参加した開発部門はペアプログラミングを採用しており、インターン生同士、もしくはインターン生とメンターの2人組でペアプログラミング開発をルーティーンし合いながら進めていきました。2人組になることで、コミュニケーションの量が少なくても互いのコード理解スピードを向上できました。 非常に特殊な開発内容でありましたが、ペアプログラミングの活用で大きく成長できました。
短い時間で最大の効力を発揮するために一番大事だと感じたのは、技術レベルの高さよりも、全体と密に連携できる環境を整えることです。これに尽きると感じました。誰がどこの機能を担当し、現在の進捗度はどうなのかという共有だけにとどまらず、 共通化するコンポーネントやピクセルレベルでのデザインの共有、データ型の命名定義などの細かな粒度の共有を事前に行いました。より密に共有するため、ペアプログラミングを導入しながら一つひとつ確認して進めていきました。担当する機能の齟齬がなくなるだけでなく、技術的に見てもコンフリクトが最小限に抑えられるので、必然的に開発スピードが上がっていく経験を身につけられました。今回のインターンによってリモート環境でのチーム開発の働き方や、メンバーとの連携方法を身につけられ、非常に貴重な機会だったと感じています。
またインターンを通して、HTML文書構造やファイル命名定義などの開発を行う上での環境づくり、コンポーネントの切り分けやReduxを用いた状態の切り分けといったコードを修正しやすくするための視点を多く吸収できたと感じています。 とくに、文章構造は構造的に記載すべきで、デザイン要素とは分離してHTMLタグを使い分ければ、コードの可視化度が向上するというTipsは非常にためになりました。現在も開発で意識して活用しております。また文書構造を固めてからデザインに着手する一連の実装意識も同時に習得できました。
終わりに
開発部署で定期的に行っている部会に参加する機会がありました。その中でのある文章が、感化される素晴らしい内容であったため、共有いたします。
「一番強いエンジニアの理想は、多くの人が頻繁に利用する技術に特化したメインウェポンと、他の人が触ったことのない技術のサブウェポンを持っておくこと。社内での活動に関わらず、自分のサブウェポンを早いうちに探しにいく こと。複数の軸を持つことで化学反応が起き、新たなアイデアや技術力の向上が見込まれる。」
自分はフロントエンド技術の向上に向けて奮闘していますが、サブウェポンの取得まではほど遠いかもしれません。しかし、気になる技術領域は山ほどあります。100人の中で一番得意である領域が3つあるだけでも100万人に1人の価値があると思っています。ここで身につけた視点を忘れずに技術の吸収に楽しみながら努めていきます。そして付加価値を追求し続け、技術の偏りのないフロントエンドエンジニアとして活躍ができるように精進していきたいと思います。
今回のインターンを通して技術面の成長はもちろんのこと、5日間という短い期間でチームビルディングの構築という技術面以外の成長もできました。今回メンターとして支えてくださいました、ジョンさん、石倉さん、松田さん、本当にありがとうございました!
メンターからの一言
本インターンにてメンターをさせていただいているジョンと申します。Yahoo! JAPANトップページの新規コンテンツ開発時の実装手法について紹介しました。

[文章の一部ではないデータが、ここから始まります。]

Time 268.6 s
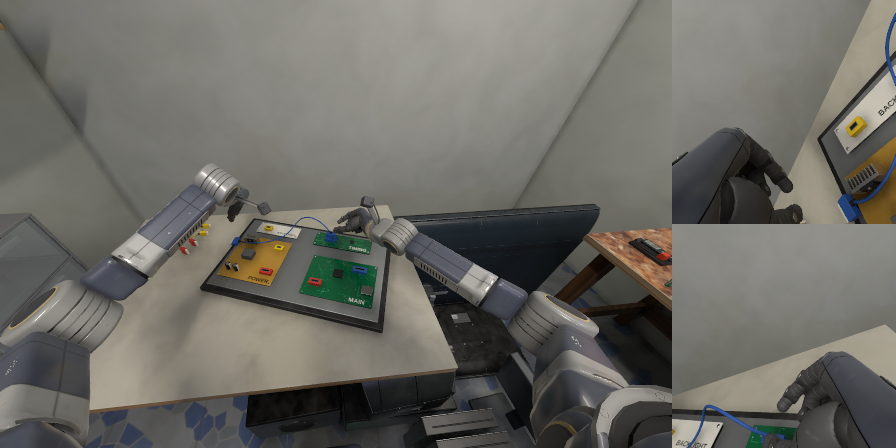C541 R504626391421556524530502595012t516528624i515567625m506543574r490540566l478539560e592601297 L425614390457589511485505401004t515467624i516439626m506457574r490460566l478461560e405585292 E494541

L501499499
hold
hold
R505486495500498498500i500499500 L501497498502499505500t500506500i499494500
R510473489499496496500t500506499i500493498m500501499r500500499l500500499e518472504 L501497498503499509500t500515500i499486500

Yahoo! JAPANトップページは開発時にペアプログラミングを実施しています。リモートワークが一般的となった昨今、コミュニケーション量の減少とコードレビュー時の負荷を削減するために、ペアプログラミングを実施しています。ペアプログラミングは、属人化の解消とコード品質の向上など、多くのメリットがある実装手法です。ぜひ導入を検討してみてください。

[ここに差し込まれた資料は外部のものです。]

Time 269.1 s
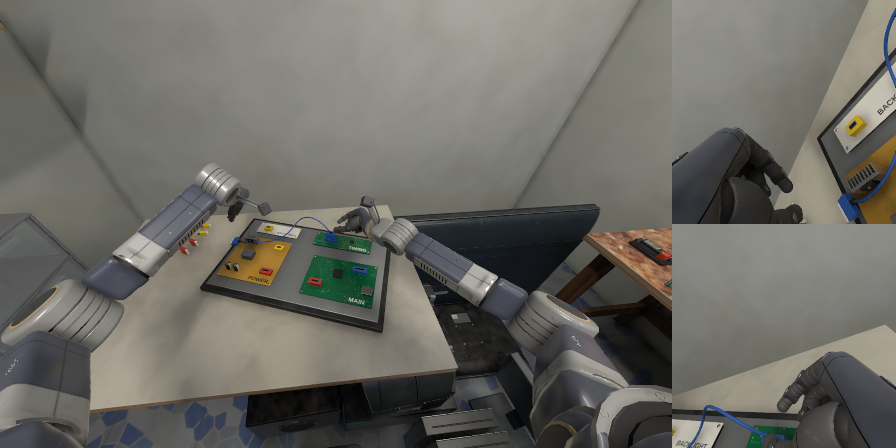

今回インターンシップに参加してくれたインターン生の3名は初対面でありながら、開発チ ームとして企画から実装まで完遂しました。 短い期間にもかかわらず、優先順位の決めとタスクの見える化を行い、インターン生とは思えない成果を出せたと思っています。 成果発表時には多くの反響とフィードバック、いい評価をいただきました。 インターンシップは終了しましたが、また会えることを期待しております。